OpenGVLab / InternVideo

[ECCV2024] Video Foundation Models & Data for Multimodal Understanding
Apache License 2.0
1.29k stars 83 forks source link

The issue of Temporal-Action-Localization #2

Open typ1012 opened 1 year ago

typ1012 commented 1 year ago

Hello, thanks for your good work! I encountered some problems when reproducing the performance of Temporal-Action-Localization task: Thumos14: 69.11 average mAP (lower than 71.58). The input_dim of feature is not right. (The channel dimensionof provided mae feature is 1280 but 1408 in thumos.yaml) Anet1.3: 38.56 average mAP.

Richard-61 commented 1 year ago

Hi, the features we release are from the VideoMAE, and the results you reproduce are correct. Concatenating with UniformerV2 features will get a better performance shown in the paper, and the features from UniformerV2 will be released soon.

tensorboy commented 1 year ago

Hi @typ1012 @Richard-61 I tried to run Thumos14, but the map is only 47 (I merely changed the input_dim from 1408 to 1280). I'm wondering whether you have other modifications in order to reproduce the 69.11 mAP.

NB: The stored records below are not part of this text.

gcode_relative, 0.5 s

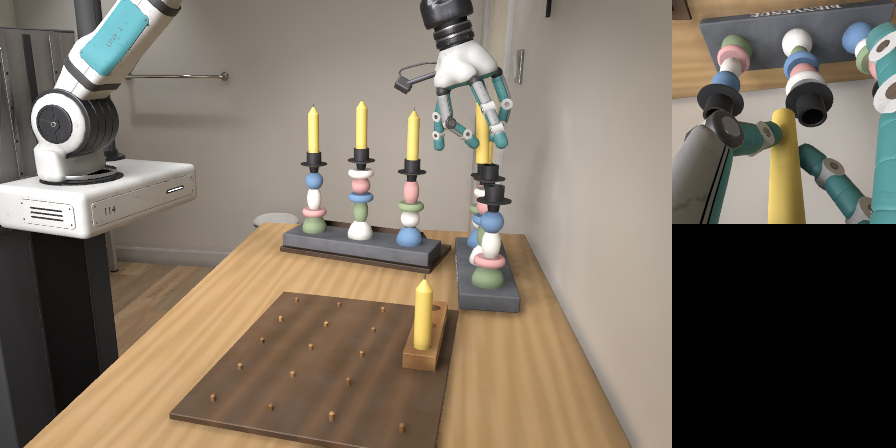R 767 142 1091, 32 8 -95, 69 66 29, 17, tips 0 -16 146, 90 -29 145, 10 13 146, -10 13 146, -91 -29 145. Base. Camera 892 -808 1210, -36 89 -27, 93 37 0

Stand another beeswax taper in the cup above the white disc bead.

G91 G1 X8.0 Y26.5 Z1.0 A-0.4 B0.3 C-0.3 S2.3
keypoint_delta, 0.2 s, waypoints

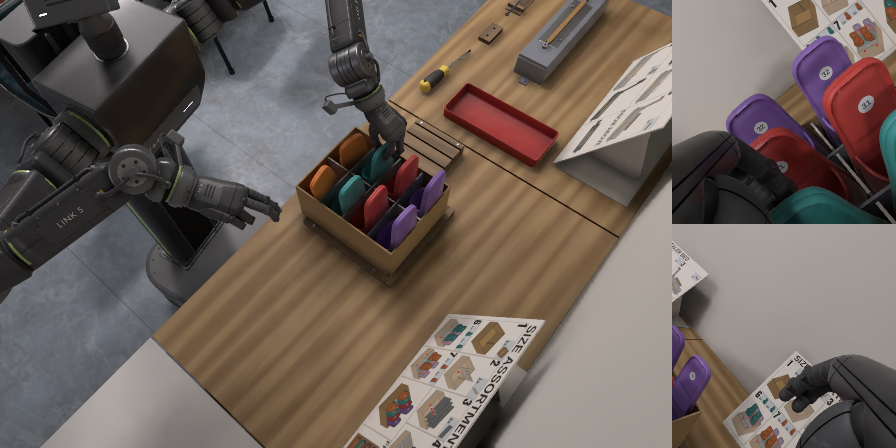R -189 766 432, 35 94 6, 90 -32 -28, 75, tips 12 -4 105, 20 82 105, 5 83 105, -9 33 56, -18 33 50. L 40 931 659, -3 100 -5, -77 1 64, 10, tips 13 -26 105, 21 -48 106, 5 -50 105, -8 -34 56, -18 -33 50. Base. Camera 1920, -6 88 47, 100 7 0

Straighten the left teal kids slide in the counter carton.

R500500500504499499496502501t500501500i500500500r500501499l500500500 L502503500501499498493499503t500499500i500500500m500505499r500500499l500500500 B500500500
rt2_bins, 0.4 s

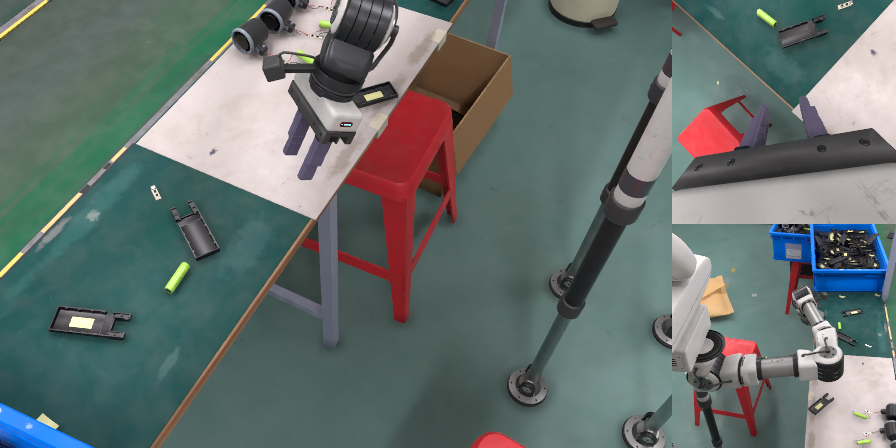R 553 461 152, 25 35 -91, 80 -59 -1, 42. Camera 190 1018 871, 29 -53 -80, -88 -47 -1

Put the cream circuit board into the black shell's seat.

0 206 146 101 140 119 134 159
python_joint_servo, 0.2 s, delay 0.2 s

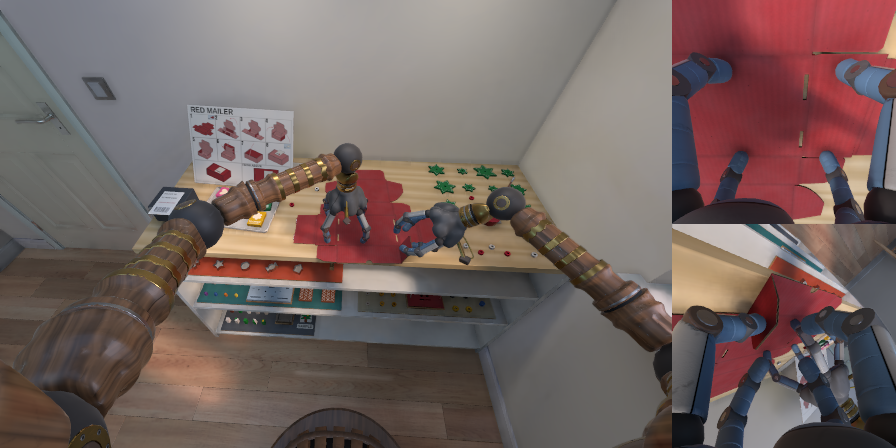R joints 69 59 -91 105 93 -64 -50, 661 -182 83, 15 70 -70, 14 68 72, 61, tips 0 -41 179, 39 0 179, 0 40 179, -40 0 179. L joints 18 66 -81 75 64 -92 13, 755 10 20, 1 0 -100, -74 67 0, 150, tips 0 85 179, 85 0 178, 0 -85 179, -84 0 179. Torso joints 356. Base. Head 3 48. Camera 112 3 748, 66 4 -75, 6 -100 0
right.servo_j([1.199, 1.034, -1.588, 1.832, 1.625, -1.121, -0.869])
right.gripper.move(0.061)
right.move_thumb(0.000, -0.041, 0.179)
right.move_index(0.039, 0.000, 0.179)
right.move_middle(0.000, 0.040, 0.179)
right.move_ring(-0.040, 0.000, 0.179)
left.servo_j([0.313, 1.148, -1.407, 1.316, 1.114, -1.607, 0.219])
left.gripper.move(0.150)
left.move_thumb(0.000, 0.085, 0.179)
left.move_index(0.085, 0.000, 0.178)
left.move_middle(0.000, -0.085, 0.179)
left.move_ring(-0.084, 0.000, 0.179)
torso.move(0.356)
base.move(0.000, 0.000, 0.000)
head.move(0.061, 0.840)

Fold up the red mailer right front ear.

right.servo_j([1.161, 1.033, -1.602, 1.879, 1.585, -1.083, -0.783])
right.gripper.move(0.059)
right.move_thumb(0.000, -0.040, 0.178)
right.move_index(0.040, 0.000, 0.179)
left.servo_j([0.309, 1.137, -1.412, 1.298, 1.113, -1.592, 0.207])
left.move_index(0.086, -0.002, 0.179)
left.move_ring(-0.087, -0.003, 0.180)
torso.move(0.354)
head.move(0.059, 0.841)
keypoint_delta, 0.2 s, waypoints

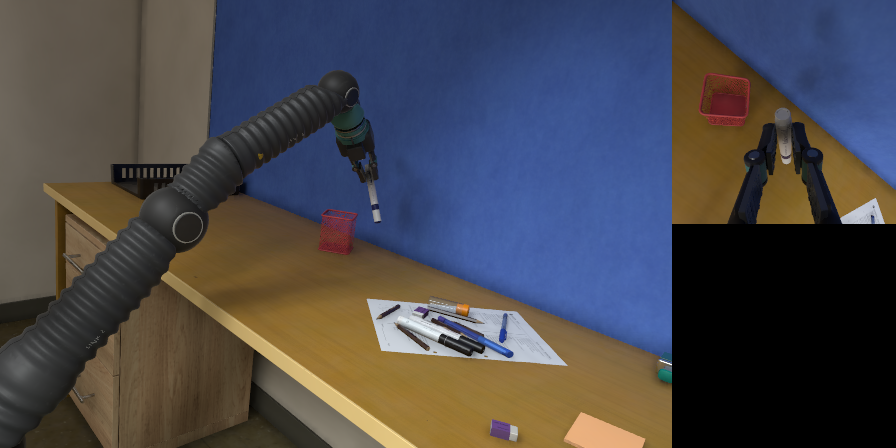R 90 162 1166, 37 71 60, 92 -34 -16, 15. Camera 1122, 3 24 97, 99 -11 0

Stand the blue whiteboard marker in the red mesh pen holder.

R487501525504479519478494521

Value-Jack commented 1 year ago

Hello, thanks for your good work! I encountered some problems when reproducing the performance of Temporal-Action-Localization task: Thumos14: 69.11 average mAP (lower than 71.58). The input_dim of feature is not right. (The channel dimensionof provided mae feature is 1280 but 1408 in thumos.yaml) Anet1.3: 38.56 average mAP.

Hi,bro,I also want to know how do you reproduce the 69.11mAP,I only could get bad show

Value-Jack commented 1 year ago

@tensorboy @typ1012 have you solve your problem?

Richard-61 commented 1 year ago

@tensorboy @typ1012 have you solve your problem?

I fixed the code for the bug of batch_nms.

Value-Jack commented 1 year ago

so? do you reproduced the result 71.58?

Value-Jack commented 1 year ago

from petrel_client.client import Client ModuleNotFoundError: No module named 'petrel_client',could you please tell me how to import this module?

shepnerd commented 1 year ago

That is a module to load videos on our servers. It may not be applicable in your case. You can remove it and update the corresponding video loading functions. We will fix it soon. @Richard-61

Value-Jack commented 1 year ago

could you please explain the code in /InternVideo-main/Downstream/Temporal-Action-Localization/configs/thumos.yaml

I don't know the meaning of the 1408 input_dim: 1408,

2048+768, 1024+768,1280+1024

christian-matroid commented 1 year ago

Hello, thanks for your good work! I encountered some problems when reproducing the performance of Temporal-Action-Localization task: Thumos14: 69.11 average mAP (lower than 71.58). The input_dim of feature is not right. (The channel dimensionof provided mae feature is 1280 but 1408 in thumos.yaml) Anet1.3: 38.56 average mAP.

Hello @typ1012, I have been trying to reproduce the Anet1.3 scores as you mentioned you did, but have not been able to get better than 32.23. I have to use my own clone of the ActionFormer repository to accomplish this, as the InternVideo's downstream copy of the repository has many issues. Could you share the steps you used to produce this reported Anet1.3 score? Thank you!